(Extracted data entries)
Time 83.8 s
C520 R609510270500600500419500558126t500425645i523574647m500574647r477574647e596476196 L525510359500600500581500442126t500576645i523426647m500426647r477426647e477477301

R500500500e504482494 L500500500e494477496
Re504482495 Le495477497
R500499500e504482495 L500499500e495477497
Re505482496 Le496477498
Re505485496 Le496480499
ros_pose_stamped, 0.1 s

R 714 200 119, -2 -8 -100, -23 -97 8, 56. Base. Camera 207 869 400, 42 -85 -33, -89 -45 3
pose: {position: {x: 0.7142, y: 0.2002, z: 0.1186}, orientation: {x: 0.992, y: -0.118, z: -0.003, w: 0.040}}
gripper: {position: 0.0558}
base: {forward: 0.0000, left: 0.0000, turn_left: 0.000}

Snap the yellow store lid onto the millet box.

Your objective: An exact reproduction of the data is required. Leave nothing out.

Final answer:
Time 83.8 s
C520 R609510270500600500419500558126t500425645i523574647m500574647r477574647e596476196 L525510359500600500581500442126t500576645i523426647m500426647r477426647e477477301

R500500500e504482494 L500500500e494477496
Re504482495 Le495477497
R500499500e504482495 L500499500e495477497
Re505482496 Le496477498
Re505485496 Le496480499
ros_pose_stamped, 0.1 s

R 714 200 119, -2 -8 -100, -23 -97 8, 56. Base. Camera 207 869 400, 42 -85 -33, -89 -45 3
pose: {position: {x: 0.7142, y: 0.2002, z: 0.1186}, orientation: {x: 0.992, y: -0.118, z: -0.003, w: 0.040}}
gripper: {position: 0.0558}
base: {forward: 0.0000, left: 0.0000, turn_left: 0.000}

Snap the yellow store lid onto the millet box.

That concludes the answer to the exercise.